Desain pada resolusi rendah

Langkah berikutnya dan proyek referensi

1 komentar

 
GN⁺ 2024-06-26
Pendapat di Hacker News
  • Untuk disebut “usia pakai hampir tak terbatas”, mungkin tidak setakterbatas yang diharapkan. Disk yang lepas atau macet cukup sering terjadi, tetapi saat berfungsi dengan benar tampilannya benar-benar keren, dan suaranya terutama bagus
    Dulu saya pernah berada di kantor yang punya display flip-dot, dan belakangan display itu dibongkar.

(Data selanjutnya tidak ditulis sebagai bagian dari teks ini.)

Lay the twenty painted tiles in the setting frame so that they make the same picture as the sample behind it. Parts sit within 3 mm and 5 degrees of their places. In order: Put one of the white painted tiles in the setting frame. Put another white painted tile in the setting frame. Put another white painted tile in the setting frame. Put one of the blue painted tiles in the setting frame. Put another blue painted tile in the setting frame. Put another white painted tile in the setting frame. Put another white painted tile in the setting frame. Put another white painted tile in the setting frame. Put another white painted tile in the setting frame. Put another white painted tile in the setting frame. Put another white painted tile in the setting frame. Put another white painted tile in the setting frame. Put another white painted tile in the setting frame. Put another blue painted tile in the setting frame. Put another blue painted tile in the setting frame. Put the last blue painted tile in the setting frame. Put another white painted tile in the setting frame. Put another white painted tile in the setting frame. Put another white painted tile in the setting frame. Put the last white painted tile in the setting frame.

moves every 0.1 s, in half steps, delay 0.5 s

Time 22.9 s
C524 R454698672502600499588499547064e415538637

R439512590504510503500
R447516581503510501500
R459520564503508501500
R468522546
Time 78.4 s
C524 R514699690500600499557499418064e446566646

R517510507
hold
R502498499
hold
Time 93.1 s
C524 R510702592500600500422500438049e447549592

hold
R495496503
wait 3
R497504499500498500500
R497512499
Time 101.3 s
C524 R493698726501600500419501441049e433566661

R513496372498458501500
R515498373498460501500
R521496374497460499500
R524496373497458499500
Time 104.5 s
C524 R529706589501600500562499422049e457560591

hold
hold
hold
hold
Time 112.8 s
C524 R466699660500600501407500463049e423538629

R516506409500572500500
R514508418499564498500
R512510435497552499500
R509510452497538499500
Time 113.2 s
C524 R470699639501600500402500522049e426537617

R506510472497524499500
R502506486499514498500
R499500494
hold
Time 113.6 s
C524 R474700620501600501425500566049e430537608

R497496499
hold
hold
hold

Saya punya foto seperti apa disk yang macet: https://photos.app.goo.gl/onpHefUVL8oeP4si7

    • Memang begitu. Mirip sayap kupu-kupu, jadi disk mudah lepas atau patah. Saat membuatnya, anak-anak suka menyentuhnya, jadi saya harus terus mengganti disk yang jatuh
    • Saya penasaran bagaimana cara membersihkan debunya. Mungkin saat itulah kerusakan akan terjadi
  • Fakta menarik: Texas Instruments DLP (Digital Light Processing) mirip seperti versi miniatur dari display flip-disc
    Bedanya, flip-disc berputar 180°, sedangkan piksel DLP hanya dimiringkan sedikit untuk mengarahkan cahaya ke heatsink; flip-disc memiliki warna berbeda di kedua sisinya, sedangkan DLP adalah piksel cermin. Flip-disc kemungkinan besar punya umur pakai terbatas, sementara DLP mampu bertahan hingga triliunan siklus, dan DLP bereaksi sangat cepat dalam hitungan mikrodetik sehingga grayscale diwujudkan lewat modulasi duty cycle (PWM)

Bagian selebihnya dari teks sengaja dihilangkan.